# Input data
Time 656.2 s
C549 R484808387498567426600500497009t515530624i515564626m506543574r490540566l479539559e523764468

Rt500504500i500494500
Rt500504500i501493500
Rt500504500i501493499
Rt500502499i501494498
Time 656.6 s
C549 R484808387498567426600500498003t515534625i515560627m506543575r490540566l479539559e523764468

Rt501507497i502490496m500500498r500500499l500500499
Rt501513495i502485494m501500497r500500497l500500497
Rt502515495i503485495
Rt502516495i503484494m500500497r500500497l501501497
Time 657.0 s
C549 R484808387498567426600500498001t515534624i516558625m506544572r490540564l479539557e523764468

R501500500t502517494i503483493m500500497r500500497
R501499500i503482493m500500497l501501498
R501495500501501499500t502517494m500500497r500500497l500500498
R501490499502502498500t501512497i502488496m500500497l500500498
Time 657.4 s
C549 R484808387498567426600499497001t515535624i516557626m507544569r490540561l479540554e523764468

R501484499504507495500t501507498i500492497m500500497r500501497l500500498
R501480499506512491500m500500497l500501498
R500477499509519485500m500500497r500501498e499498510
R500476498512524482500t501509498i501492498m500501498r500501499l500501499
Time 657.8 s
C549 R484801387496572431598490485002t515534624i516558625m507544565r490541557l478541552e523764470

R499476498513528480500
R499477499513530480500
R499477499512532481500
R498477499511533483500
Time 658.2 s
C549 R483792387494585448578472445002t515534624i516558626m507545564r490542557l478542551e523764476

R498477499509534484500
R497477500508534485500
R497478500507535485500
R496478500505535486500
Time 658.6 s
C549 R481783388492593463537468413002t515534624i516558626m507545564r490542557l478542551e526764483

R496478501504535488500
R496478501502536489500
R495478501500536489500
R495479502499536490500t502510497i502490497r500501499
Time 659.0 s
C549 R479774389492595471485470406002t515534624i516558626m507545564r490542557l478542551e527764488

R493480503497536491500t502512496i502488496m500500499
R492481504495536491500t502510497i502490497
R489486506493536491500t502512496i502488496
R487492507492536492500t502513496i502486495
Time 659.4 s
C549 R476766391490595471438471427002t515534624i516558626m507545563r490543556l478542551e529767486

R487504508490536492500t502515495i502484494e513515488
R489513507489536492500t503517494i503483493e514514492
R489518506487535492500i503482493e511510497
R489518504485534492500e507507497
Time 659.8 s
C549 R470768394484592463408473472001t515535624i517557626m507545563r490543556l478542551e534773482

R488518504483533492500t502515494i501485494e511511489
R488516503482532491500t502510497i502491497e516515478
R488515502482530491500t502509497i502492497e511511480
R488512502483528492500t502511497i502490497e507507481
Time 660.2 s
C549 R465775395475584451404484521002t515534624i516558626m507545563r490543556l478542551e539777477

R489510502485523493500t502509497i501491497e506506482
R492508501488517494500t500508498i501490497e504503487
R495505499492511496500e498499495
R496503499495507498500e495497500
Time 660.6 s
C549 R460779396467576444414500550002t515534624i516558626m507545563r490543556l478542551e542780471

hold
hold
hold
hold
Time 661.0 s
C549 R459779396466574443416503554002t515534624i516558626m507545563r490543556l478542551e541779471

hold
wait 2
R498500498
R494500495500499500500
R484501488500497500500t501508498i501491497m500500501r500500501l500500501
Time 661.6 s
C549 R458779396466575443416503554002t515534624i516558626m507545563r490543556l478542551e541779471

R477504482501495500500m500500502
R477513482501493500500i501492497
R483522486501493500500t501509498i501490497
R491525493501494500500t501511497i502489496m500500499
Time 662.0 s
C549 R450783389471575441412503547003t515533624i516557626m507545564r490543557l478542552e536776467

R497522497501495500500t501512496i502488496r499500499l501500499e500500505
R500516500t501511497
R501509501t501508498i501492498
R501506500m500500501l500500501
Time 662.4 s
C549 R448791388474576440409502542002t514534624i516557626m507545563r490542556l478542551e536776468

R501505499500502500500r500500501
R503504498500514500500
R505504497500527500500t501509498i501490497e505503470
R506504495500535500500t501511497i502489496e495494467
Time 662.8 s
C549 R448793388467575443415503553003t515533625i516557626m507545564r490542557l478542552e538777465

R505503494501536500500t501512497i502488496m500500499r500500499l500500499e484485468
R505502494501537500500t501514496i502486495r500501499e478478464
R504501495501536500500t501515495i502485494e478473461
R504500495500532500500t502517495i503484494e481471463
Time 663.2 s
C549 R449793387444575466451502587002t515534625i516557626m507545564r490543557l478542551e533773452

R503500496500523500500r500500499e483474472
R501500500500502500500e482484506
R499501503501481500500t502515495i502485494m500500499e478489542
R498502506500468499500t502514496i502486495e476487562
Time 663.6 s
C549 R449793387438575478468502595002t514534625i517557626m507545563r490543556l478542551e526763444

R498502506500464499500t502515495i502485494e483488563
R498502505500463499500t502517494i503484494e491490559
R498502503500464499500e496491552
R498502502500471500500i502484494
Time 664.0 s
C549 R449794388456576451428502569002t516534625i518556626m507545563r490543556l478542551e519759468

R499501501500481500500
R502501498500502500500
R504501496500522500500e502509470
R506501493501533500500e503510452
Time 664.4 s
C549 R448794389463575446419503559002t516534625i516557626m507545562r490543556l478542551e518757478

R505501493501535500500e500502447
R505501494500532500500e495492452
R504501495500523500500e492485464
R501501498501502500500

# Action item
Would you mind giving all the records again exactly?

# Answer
Time 656.2 s
C549 R484808387498567426600500497009t515530624i515564626m506543574r490540566l479539559e523764468

Rt500504500i500494500
Rt500504500i501493500
Rt500504500i501493499
Rt500502499i501494498
Time 656.6 s
C549 R484808387498567426600500498003t515534625i515560627m506543575r490540566l479539559e523764468

Rt501507497i502490496m500500498r500500499l500500499
Rt501513495i502485494m501500497r500500497l500500497
Rt502515495i503485495
Rt502516495i503484494m500500497r500500497l501501497
Time 657.0 s
C549 R484808387498567426600500498001t515534624i516558625m506544572r490540564l479539557e523764468

R501500500t502517494i503483493m500500497r500500497
R501499500i503482493m500500497l501501498
R501495500501501499500t502517494m500500497r500500497l500500498
R501490499502502498500t501512497i502488496m500500497l500500498
Time 657.4 s
C549 R484808387498567426600499497001t515535624i516557626m507544569r490540561l479540554e523764468

R501484499504507495500t501507498i500492497m500500497r500501497l500500498
R501480499506512491500m500500497l500501498
R500477499509519485500m500500497r500501498e499498510
R500476498512524482500t501509498i501492498m500501498r500501499l500501499
Time 657.8 s
C549 R484801387496572431598490485002t515534624i516558625m507544565r490541557l478541552e523764470

R499476498513528480500
R499477499513530480500
R499477499512532481500
R498477499511533483500
Time 658.2 s
C549 R483792387494585448578472445002t515534624i516558626m507545564r490542557l478542551e523764476

R498477499509534484500
R497477500508534485500
R497478500507535485500
R496478500505535486500
Time 658.6 s
C549 R481783388492593463537468413002t515534624i516558626m507545564r490542557l478542551e526764483

R496478501504535488500
R496478501502536489500
R495478501500536489500
R495479502499536490500t502510497i502490497r500501499
Time 659.0 s
C549 R479774389492595471485470406002t515534624i516558626m507545564r490542557l478542551e527764488

R493480503497536491500t502512496i502488496m500500499
R492481504495536491500t502510497i502490497
R489486506493536491500t502512496i502488496
R487492507492536492500t502513496i502486495
Time 659.4 s
C549 R476766391490595471438471427002t515534624i516558626m507545563r490543556l478542551e529767486

R487504508490536492500t502515495i502484494e513515488
R489513507489536492500t503517494i503483493e514514492
R489518506487535492500i503482493e511510497
R489518504485534492500e507507497
Time 659.8 s
C549 R470768394484592463408473472001t515535624i517557626m507545563r490543556l478542551e534773482

R488518504483533492500t502515494i501485494e511511489
R488516503482532491500t502510497i502491497e516515478
R488515502482530491500t502509497i502492497e511511480
R488512502483528492500t502511497i502490497e507507481
Time 660.2 s
C549 R465775395475584451404484521002t515534624i516558626m507545563r490543556l478542551e539777477

R489510502485523493500t502509497i501491497e506506482
R492508501488517494500t500508498i501490497e504503487
R495505499492511496500e498499495
R496503499495507498500e495497500
Time 660.6 s
C549 R460779396467576444414500550002t515534624i516558626m507545563r490543556l478542551e542780471

hold
hold
hold
hold
Time 661.0 s
C549 R459779396466574443416503554002t515534624i516558626m507545563r490543556l478542551e541779471

hold
wait 2
R498500498
R494500495500499500500
R484501488500497500500t501508498i501491497m500500501r500500501l500500501
Time 661.6 s
C549 R458779396466575443416503554002t515534624i516558626m507545563r490543556l478542551e541779471

R477504482501495500500m500500502
R477513482501493500500i501492497
R483522486501493500500t501509498i501490497
R491525493501494500500t501511497i502489496m500500499
Time 662.0 s
C549 R450783389471575441412503547003t515533624i516557626m507545564r490543557l478542552e536776467

R497522497501495500500t501512496i502488496r499500499l501500499e500500505
R500516500t501511497
R501509501t501508498i501492498
R501506500m500500501l500500501
Time 662.4 s
C549 R448791388474576440409502542002t514534624i516557626m507545563r490542556l478542551e536776468

R501505499500502500500r500500501
R503504498500514500500
R505504497500527500500t501509498i501490497e505503470
R506504495500535500500t501511497i502489496e495494467
Time 662.8 s
C549 R448793388467575443415503553003t515533625i516557626m507545564r490542557l478542552e538777465

R505503494501536500500t501512497i502488496m500500499r500500499l500500499e484485468
R505502494501537500500t501514496i502486495r500501499e478478464
R504501495501536500500t501515495i502485494e478473461
R504500495500532500500t502517495i503484494e481471463
Time 663.2 s
C549 R449793387444575466451502587002t515534625i516557626m507545564r490543557l478542551e533773452

R503500496500523500500r500500499e483474472
R501500500500502500500e482484506
R499501503501481500500t502515495i502485494m500500499e478489542
R498502506500468499500t502514496i502486495e476487562
Time 663.6 s
C549 R449793387438575478468502595002t514534625i517557626m507545563r490543556l478542551e526763444

R498502506500464499500t502515495i502485494e483488563
R498502505500463499500t502517494i503484494e491490559
R498502503500464499500e496491552
R498502502500471500500i502484494
Time 664.0 s
C549 R449794388456576451428502569002t516534625i518556626m507545563r490543556l478542551e519759468

R499501501500481500500
R502501498500502500500
R504501496500522500500e502509470
R506501493501533500500e503510452
Time 664.4 s
C549 R448794389463575446419503559002t516534625i516557626m507545562r490543556l478542551e518757478

R505501493501535500500e500502447
R505501494500532500500e495492452
R504501495500523500500e492485464
R501501498501502500500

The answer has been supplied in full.